Outre son usage courant dans le bâti traditionnel, en tant que mortier de liaison ou enduit, la terre crue permet de construire des murs monolithiques, selon les techniques du pisé ou de la bauge, des murs appareillés, en briques formées ou moulées, ou encore des murs mixtes, dont la structure bois est garnie de torchis. Ces quatre techniques, largement représentées dans le patrimoine architectural français, sont répertoriées dans 42 départements. Principes de construction très fréquemment mis en œuvre jusqu’à la dernière guerre, ils ont été ensuite abandonnés au profit de systèmes industriels plus adaptés à l’urgence de la demande. Les années 80 voient renaître un intérêt pour ce matériau naturel, intemporel et aux qualités indéniables (quartier de logement sociaux à l’Isle-d’Abeau, dans la banlieue lyonnaise…). On redécouvre les techniques oubliées, on les adapte aux contraintes de la société moderne, en les mécanisant le plus possible et en tentant de réduire les délais de construction.
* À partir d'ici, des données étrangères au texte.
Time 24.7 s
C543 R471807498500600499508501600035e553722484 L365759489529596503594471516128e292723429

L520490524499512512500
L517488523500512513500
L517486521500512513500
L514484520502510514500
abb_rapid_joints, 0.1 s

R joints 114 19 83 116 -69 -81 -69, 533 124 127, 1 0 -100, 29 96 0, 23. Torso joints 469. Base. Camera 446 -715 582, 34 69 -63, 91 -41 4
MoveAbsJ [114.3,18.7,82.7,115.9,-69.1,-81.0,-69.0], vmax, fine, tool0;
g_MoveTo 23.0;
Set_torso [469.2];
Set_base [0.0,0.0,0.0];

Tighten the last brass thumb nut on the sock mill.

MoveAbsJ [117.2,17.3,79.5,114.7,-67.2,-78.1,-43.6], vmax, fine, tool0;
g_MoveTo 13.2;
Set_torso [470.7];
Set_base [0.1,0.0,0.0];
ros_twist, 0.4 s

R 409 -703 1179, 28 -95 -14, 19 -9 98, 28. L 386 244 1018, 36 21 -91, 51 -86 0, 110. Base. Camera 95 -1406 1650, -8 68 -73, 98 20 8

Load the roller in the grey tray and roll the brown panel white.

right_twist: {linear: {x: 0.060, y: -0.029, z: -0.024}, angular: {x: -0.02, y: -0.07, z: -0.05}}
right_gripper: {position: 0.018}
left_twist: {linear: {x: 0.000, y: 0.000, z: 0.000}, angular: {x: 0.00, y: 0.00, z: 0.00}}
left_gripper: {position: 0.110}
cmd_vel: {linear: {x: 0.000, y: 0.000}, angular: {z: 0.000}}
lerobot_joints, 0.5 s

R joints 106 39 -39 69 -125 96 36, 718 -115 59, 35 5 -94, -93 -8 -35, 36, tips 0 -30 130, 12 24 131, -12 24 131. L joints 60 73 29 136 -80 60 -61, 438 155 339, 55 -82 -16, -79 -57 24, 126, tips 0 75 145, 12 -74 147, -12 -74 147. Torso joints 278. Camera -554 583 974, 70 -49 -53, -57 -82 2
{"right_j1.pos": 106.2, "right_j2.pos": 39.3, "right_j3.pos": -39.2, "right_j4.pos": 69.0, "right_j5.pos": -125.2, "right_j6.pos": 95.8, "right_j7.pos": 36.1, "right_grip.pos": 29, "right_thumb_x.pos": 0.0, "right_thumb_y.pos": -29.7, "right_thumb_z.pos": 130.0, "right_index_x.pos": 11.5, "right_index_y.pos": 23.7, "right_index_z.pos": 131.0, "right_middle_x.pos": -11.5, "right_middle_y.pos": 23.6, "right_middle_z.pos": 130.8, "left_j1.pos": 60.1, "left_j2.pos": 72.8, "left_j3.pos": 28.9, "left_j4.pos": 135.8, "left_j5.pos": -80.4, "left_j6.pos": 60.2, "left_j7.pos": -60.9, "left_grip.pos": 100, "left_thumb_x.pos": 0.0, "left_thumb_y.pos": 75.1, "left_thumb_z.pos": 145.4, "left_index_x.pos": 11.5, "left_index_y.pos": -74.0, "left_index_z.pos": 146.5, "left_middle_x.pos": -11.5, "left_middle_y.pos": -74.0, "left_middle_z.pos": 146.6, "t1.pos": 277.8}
Un patrimoine rural et urbain important
Dans la plupart des régions, le bâti en terre crue a été recensé, mais il arrive encore souvent de découvrir des murs de terre derrière un enduit dégradé. Outre les nombreux murs de clôture et bâtiments agricoles,
le patrimoine rural est composé d’habitations, mais aussi de châteaux, d’églises, d’écoles, d’ateliers d’artisans, etc. Le patrimoine urbain, en pisé, adobe et torchis est également très important. Aujourd’hui, la rénovation et l’aménagement de ces multiples constructions dominent fortement le marché de la terre crue. Les principaux désordres sont dus à l’humidité, à la structure du bâti et à des interventions antérieures néfastes. Établir le diagnostic et comprendre les caractéristiques du matériau permet de proposer une restauration compatible avec le bâti ancien et l’usage qui en est fait actuellement.
Pisé, adobe, bauge, torchis, ces quatres techniques reviennent au goùut du jour, en s'adaptant aux contraintes de la société moderne. Ici un mur en pisé réalisé par Vincent Rigassi.
Un coût initial à relativiser
La construction neuve, encore très résiduelle, connaît une progression régulière et offre une ouverture intéressante à ceux qui se laissent charmer par les atouts de la terre crue. Bien que dérisoire face à la présence massive de l’industrie du bâtiment, la filière terre crue grignote peu à peu du terrain, lentement mais sûrement. La notion de coût de revient de la construction en terre crue est indissociable de diverses économies liées à la nature du matériau. Économies d’énergie à la fabrication, d’énergie de chauffage pour les usagers, de maintenance du bâti, de recyclage en fin de vie, etc. Sans parler du confort et de santé des usagers, non quantifiables.Intégrer ces paramètres permet de relativiser le coût initial.
Trop peu d’artisans formés
De l’avis des architectes, les artisans qualifiés ne sont pas assez nombreux. Pourtant, les stages de formation à la terre crue ne manquent pas. Capeb, CAUE, fabricants de produits prêts à l’emploi et les nombreuses associations œuvrant pour la conservation du patrimoine traditionnel en proposent régulièrement depuis quelques années. Il s’agit à présent de faire reconnaître cette qualification et de valoriser ainsi le savoir faire acquis.